During the trial of this case, the judge –a lady, not a man– asked to the accused: “Would you be disposed to apologize to the victim and marry her?”. Or even worst, during the trial, the victim was asked to not continue the process: “They are offering to you a wealthy family, a good mother in law, a handsome husband, why are you doing that? Why do you need to continue with this process?”
Munara Beknazarova, a women rights activist and head of Open Line Foundation, who has been following this case and its long and bizarre process at the Court says that this is a clear example of how socially accepted is this practice on the Kyrgyz people. Finally the perpetrator of the kidnap and aggression was sentenced to five years of imprisonment. But he only was charged of kidnapping. The medical examiners were never able to probe the sexual aggression.
While the practice remains prevalent in many regions of Kyrgyzstan, everyday citizens, activists and professionals are now speaking out against the practice of kidnapping women for marriage.

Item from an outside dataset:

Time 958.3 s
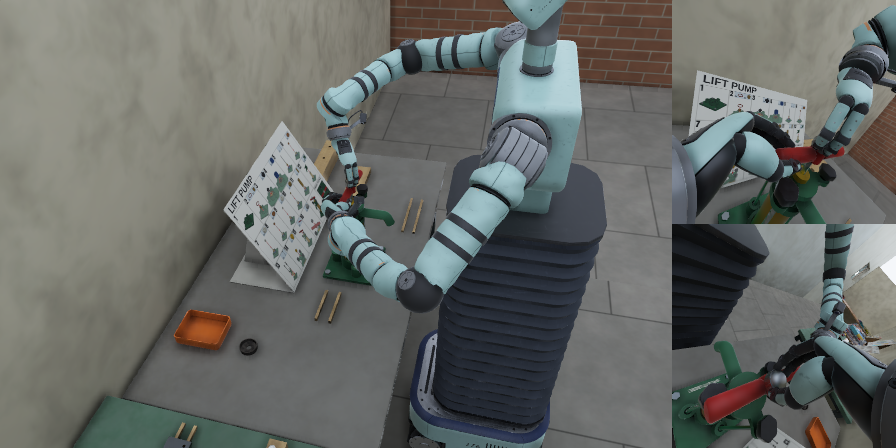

Kuban Kurmanbekovich, 32, is a nomadic shepherd from Talastan, near the Kochkor region. Although they now live in a remote area, he met his wife Elnura Amasilieva, 32, at college. They have three children: Arsen, Adelina and Esen. During the USSR era, Kuban studied Agricultural Engineering, while Elnura studied Economics. They met in a disco, fell in love and married.
"I do not want anyone to kidnap my daughter. Kidnapping is not a Kyrgyz tradition. It's just a pretext made by evil people", he says.
Dr. Turganbubu Orunbaeva, a medical doctor and feminist activist, has spent the last twenty years on the vanguard of eradicating the bride kidnapping tradition in her region. She conducts training sessions and conferences for teens, the Islamic authorities, police and abducted women. She also offers her support to women who have been victims of any kind of vulnerable situation or gender violence through her association called 'Bakubat,' which means 'comfort' in the Kyrgyz language.
Professor Kleinbach, an emeritus doctor from the University of Philadelphia, has been investigating bride kidnapping for the last twenty years. He says that even some of his students at the university fear being kidnapped. Some of the young ladies wear false wedding rings as a safeguard against abduction, arguing that they are already married.
However, some creative couples have used the practice to their advantage. One young man even kidnapped his bride at her behest.
After several years dating Mariam, Solo was still not able to save enough money for their wedding. The dowry set by Mariam’s father was simply too expensive for him to afford. A few weeks before their marriage, Solo kidnapped Mariam at her request in order to avoid paying the dowry. “We were in love,” the two said. “This was the only way for us to overcome Mariam’s father’s price on his daughter’s hand in marriage.”